Regarding the utility of the 4Kscore in the active surveillance setting, Lin et al. prospectively evaluated 718 men enrolled in the multi-institutional Canary PASS trial, demonstrating that 4Kscore improved predictions of high-grade prostate cancer at confirmatory biopsy, but did not add substantive predictive value at subsequent surveillance biopsies.28 Similar findings were seen in a Spanish study of 137 men on active surveillance, where 4Kscore risk was associated with reclassification at confirmatory biopsy. Among men with 4Kscore below 7.5%, reclassification to Gleason 3 + 4 was missed in 2 men (6%) with no reclassification to Gleason 4 + 3.29

With 2330 patients, the present study is the largest series evaluating the role of the 4Kscore in predicting adverse pathology at radical prostatectomy. It is also the first study to evaluate the utility of the 4Kscore for the endpoint of BCR.

One limitation of this study is that detailed biopsy pathology with the number of positive cores and millimetres of cancerous tissue was available for 58% of the cohort.
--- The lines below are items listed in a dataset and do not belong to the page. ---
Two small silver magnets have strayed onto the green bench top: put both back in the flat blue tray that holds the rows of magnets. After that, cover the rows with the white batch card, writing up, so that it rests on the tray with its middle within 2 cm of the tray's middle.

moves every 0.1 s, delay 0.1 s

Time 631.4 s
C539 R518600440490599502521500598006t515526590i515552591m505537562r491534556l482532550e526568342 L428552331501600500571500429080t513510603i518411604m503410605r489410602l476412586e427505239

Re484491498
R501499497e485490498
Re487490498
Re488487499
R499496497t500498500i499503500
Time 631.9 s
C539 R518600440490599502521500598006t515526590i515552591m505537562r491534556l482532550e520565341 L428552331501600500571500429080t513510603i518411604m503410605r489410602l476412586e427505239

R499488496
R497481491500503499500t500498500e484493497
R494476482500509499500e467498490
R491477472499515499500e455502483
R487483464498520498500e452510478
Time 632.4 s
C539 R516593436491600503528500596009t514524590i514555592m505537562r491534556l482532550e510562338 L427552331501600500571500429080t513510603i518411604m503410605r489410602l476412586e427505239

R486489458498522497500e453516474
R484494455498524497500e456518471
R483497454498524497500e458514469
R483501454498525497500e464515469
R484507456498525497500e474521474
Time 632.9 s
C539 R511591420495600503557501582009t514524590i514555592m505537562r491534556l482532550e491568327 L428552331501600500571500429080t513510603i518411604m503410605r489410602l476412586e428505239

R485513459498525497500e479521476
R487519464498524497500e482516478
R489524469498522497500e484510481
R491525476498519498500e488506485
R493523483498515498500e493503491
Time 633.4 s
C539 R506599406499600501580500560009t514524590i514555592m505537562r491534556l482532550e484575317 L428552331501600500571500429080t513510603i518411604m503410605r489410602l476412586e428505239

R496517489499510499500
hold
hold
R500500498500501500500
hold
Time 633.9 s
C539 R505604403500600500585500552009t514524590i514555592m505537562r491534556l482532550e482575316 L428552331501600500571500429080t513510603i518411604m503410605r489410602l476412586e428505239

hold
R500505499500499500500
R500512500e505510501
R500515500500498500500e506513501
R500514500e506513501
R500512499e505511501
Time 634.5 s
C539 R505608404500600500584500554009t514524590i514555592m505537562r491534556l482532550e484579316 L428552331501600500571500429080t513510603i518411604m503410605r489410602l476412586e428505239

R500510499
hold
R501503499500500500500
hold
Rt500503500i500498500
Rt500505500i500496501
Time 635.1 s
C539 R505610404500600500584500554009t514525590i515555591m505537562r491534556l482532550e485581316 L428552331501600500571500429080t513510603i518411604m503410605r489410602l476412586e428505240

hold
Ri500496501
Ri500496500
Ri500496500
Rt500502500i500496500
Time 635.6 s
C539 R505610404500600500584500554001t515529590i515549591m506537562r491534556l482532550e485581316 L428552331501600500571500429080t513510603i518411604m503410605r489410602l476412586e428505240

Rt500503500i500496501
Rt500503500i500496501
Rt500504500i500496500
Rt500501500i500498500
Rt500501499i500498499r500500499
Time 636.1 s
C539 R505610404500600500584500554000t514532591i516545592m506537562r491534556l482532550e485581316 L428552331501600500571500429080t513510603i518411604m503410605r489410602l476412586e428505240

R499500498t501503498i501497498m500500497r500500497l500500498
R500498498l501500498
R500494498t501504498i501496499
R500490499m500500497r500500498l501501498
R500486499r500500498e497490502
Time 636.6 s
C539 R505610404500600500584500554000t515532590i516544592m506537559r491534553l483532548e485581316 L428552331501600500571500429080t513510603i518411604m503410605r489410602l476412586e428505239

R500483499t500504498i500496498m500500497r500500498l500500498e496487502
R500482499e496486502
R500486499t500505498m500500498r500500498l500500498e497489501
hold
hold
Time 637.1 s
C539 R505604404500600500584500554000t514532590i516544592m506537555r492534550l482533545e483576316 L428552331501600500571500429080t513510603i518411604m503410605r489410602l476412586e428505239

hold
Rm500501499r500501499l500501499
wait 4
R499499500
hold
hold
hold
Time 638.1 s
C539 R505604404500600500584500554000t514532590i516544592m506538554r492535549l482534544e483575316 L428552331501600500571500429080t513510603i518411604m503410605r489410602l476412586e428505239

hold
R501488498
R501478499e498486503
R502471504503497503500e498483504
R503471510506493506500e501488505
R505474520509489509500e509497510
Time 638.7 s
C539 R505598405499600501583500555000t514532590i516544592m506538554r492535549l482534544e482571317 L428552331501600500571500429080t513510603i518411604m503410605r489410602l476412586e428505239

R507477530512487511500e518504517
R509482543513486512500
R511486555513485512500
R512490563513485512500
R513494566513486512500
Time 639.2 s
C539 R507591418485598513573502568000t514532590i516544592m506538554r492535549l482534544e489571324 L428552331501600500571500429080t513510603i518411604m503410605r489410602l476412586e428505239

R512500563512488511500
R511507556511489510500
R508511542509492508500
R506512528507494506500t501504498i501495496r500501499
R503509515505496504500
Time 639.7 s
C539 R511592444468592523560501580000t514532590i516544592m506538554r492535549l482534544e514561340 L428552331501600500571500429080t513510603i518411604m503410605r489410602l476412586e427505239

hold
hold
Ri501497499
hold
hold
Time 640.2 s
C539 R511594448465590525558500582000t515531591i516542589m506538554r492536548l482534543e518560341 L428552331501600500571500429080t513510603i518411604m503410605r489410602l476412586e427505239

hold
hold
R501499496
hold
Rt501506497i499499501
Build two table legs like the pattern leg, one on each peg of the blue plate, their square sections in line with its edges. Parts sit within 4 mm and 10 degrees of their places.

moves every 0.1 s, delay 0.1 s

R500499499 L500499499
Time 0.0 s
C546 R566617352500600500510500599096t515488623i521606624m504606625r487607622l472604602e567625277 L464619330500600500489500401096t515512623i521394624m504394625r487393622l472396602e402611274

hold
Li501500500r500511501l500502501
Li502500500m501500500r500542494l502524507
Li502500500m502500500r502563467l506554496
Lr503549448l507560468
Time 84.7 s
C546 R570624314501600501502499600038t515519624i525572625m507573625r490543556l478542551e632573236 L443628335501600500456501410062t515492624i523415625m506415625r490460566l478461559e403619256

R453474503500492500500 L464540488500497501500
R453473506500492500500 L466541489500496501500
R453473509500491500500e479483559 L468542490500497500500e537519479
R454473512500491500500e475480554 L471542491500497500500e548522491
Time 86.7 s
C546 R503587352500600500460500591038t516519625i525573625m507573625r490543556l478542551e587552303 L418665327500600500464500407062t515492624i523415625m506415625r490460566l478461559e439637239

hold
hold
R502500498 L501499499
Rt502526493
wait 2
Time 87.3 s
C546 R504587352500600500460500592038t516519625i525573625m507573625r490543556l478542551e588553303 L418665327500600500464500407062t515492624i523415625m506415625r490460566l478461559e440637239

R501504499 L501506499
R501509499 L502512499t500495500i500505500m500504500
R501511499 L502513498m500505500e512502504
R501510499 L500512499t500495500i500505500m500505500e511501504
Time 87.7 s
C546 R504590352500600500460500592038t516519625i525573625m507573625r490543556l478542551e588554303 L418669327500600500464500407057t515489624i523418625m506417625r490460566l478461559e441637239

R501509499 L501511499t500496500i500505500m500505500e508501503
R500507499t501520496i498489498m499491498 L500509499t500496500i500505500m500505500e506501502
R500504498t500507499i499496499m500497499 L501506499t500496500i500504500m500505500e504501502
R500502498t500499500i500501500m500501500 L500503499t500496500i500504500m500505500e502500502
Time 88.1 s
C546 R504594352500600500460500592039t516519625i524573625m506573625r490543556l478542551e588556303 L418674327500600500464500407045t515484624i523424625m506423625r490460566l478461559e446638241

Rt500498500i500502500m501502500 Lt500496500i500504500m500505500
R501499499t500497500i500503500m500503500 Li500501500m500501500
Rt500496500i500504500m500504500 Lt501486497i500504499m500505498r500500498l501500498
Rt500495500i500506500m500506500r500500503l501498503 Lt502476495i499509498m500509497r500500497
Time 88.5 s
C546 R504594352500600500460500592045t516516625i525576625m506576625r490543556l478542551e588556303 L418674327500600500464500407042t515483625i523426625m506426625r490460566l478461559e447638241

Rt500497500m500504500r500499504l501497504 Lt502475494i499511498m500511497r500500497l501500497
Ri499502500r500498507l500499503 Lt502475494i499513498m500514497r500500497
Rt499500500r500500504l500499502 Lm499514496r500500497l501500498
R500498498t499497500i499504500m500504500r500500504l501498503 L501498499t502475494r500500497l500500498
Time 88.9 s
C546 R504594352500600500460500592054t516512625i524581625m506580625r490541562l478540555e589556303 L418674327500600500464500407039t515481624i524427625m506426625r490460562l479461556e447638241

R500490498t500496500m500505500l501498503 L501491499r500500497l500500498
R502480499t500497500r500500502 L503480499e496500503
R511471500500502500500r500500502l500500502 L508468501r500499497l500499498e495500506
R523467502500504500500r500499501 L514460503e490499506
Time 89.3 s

Moreover, the percentage of Gleason 4 was lacking in most Gleason 3 + 4 biopsies. As quantitative Gleason grading provides substantial prognostic information in Gleason 3 + 4 carcinomas,30 the impact of the 4Kscore may be dampened. However, the findings from sensitivity analyses that included detailed biopsy pathology data were similar to the main findings. This suggests that the 4Kscore adds important information about the risk of adverse pathology above and beyond that contained in detailed reporting of biopsy pathology, such as the number of cores and tumour length, which is not routinely reported by pathologists. A second possible limitation is that our study was restricted to a single centre. Our findings on Gleason 3 + 3, related to confirmatory biopsy, replicate those of a prior study;28 our findings on treatment decision-making in Gleason 3 + 4 disease require further investigation. Finally, our cohort and results are in the pre-MRI era, and the association between 4Kscore, outcomes and MRI is not fully established and requires further research.

Conclusion

The 4Kscore strongly predicts adverse pathology and BCR in men with low-grade cancer on biopsy. In practice, the 4Kscore, along with additional tests such as MRI, could assist physicians and their patients in making the critical clinical decision for Gleason 3 + 3 cancers: whether to engage in additional risk assessment, such as a confirmatory biopsy, before initiating active surveillance. Evidence that the 4Kscore improves decision-making in biopsy Gleason 3 + 4 cancer (e.g. active surveillance vs definitive treatment) is less strong, but worthy of further study, especially in cohorts with low volume of Gleason pattern 4.